E per quanto riguarda il nostro export? La Polonia, con quasi 11 miliardi di euro (+5,2% nel 2015), rappresenta la prima destinazione italiana nell’Europa emergente e manterrà la sua importanza anche nei prossimi anni – +4,1% in media l’anno – fino a raggiungere 12,8 miliardi di euro nel 2019. Gli investimenti, sia infrastrutturali sia edili, traineranno in particolare la domanda di mezzi e materiali per le costruzioni e quella per interni e arredamenti, mentre l’appetibilità delle zone economiche speciali fungerà da calamita per nuove localizzazioni produttive e non.

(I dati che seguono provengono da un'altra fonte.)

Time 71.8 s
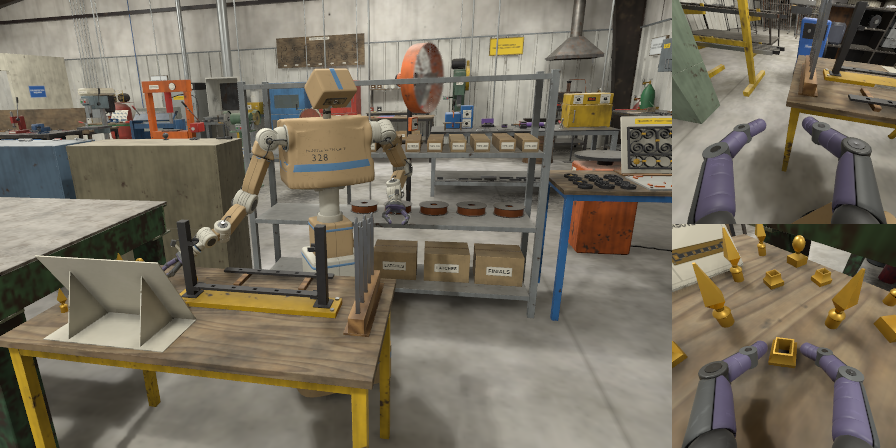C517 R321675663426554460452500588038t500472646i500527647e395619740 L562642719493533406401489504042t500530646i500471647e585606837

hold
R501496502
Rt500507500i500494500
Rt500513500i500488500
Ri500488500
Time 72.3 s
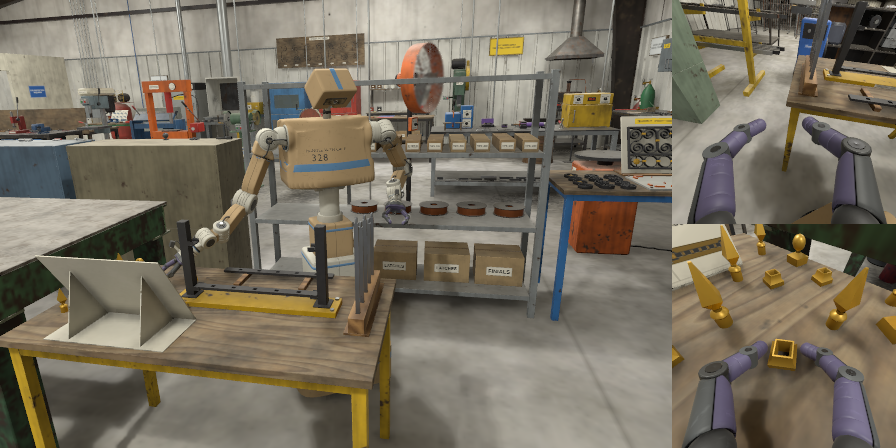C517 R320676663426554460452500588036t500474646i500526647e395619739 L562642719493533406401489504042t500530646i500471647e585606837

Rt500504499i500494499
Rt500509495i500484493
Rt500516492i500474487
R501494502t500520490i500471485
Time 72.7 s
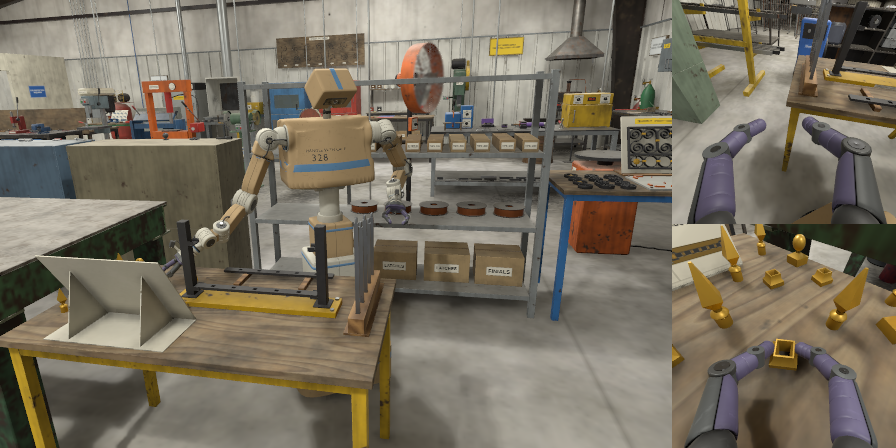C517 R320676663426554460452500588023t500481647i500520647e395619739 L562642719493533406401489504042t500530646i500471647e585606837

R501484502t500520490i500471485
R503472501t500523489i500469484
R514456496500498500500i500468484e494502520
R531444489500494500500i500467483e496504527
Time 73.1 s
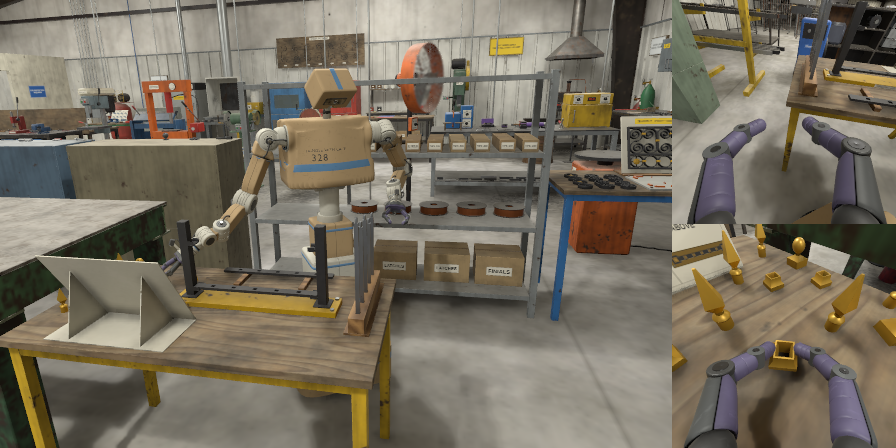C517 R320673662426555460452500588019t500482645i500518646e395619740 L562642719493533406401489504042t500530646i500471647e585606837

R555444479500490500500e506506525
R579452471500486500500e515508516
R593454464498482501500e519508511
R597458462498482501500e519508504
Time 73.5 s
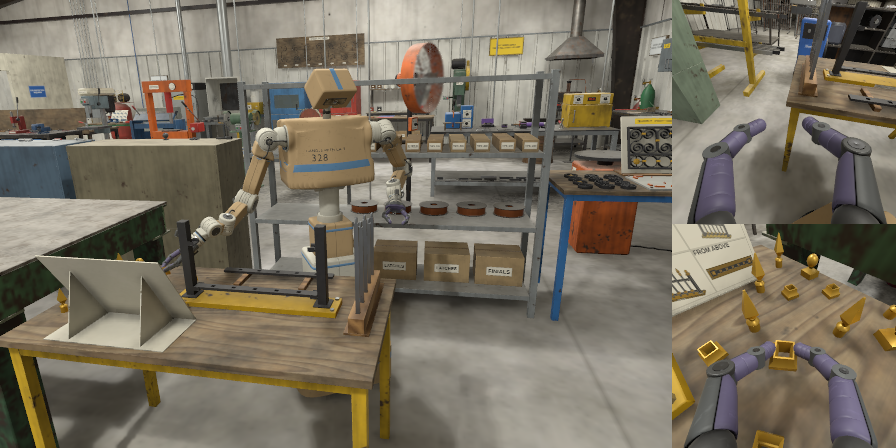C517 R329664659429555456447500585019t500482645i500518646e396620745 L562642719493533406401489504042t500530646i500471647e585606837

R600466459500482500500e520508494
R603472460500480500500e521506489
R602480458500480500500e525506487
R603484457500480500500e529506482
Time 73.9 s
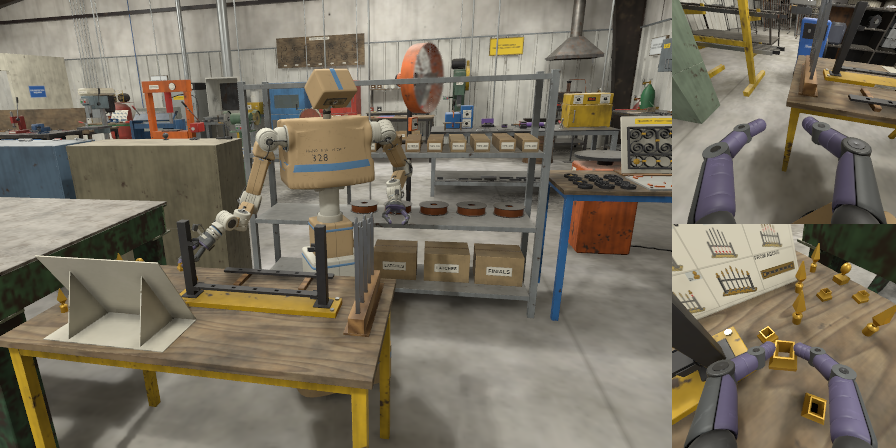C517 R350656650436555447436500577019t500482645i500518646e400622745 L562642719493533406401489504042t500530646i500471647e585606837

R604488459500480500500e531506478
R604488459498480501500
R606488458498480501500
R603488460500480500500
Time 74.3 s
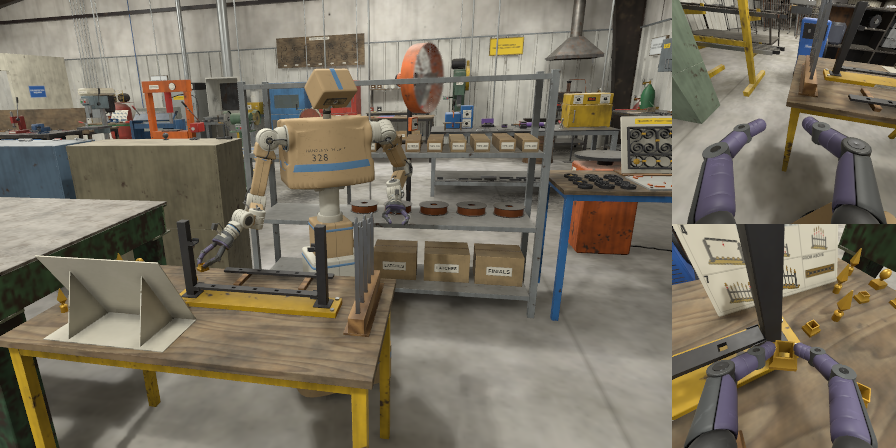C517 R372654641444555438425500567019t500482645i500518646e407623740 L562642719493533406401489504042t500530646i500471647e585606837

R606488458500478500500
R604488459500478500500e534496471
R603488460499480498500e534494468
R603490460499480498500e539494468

Molti i settori di opportunità per l’export italiano: dalla produzione di mezzi di trasporto, alle infrastrutture, dagli apparecchi elettrici alla chimica.

 

Ovviamente non c’è rosa senza spine e almeno tre appaiono le sfide più importanti del Paese dell’Europa nord-orientale. La prima riguarda il comparto energetico. Se sul fronte del gas lo stretto legame con la Russia presenta non poche problematiche, altrettanto preoccupante è la questione della dipendenza dal carbone. Ridimensionare o chiudere il settore minerario, non è solo una questione economica ma soprattutto sociale: i minatori, ben 500 mila, sono sul piede di guerra per via dei propositi di chiudere i giacimenti.

 

La seconda sfida riguarda la posizione della Polonia nella Catena Globale di creazione di valore aggiunto. Gran parte del successo del Paese è dovuto al contributo decisivo dei fondi europei. Ma cosa accadrà nel 2026, quando scadranno i benefici concessi alle zone economiche speciali, che hanno contribuito alla spinta del Pil e alla creazione di posti di lavoro? Il governo polacco si troverà di fronte alla sfida non facile di mantenere alti gli investimenti esteri e di non trovarsi di fronte a un deflusso dei capitali.

 

Infine, l’annosa questione dell’adozione dell’euro. La Polonia, secondo il trattato di adesione all’Unione Europea, è obbligata a dotarsi della moneta unica. Se prima della crisi dell’Eurozona oltre la metà dei polacchi vedeva con favore l’adesione alla moneta unica, oggi, stando ai sondaggi, circa il 70% resta affezionato allo zloty.

Sono tanti quindi i nodi da sciogliere nel prossimo futuro per la Polonia. Gli economisti di tutto il mondo stanno a guardare, da come il Paese saprà affrontare queste sfide, si capirà se si confermerà nel ruolo di locomotiva dell’Europa dell’Est.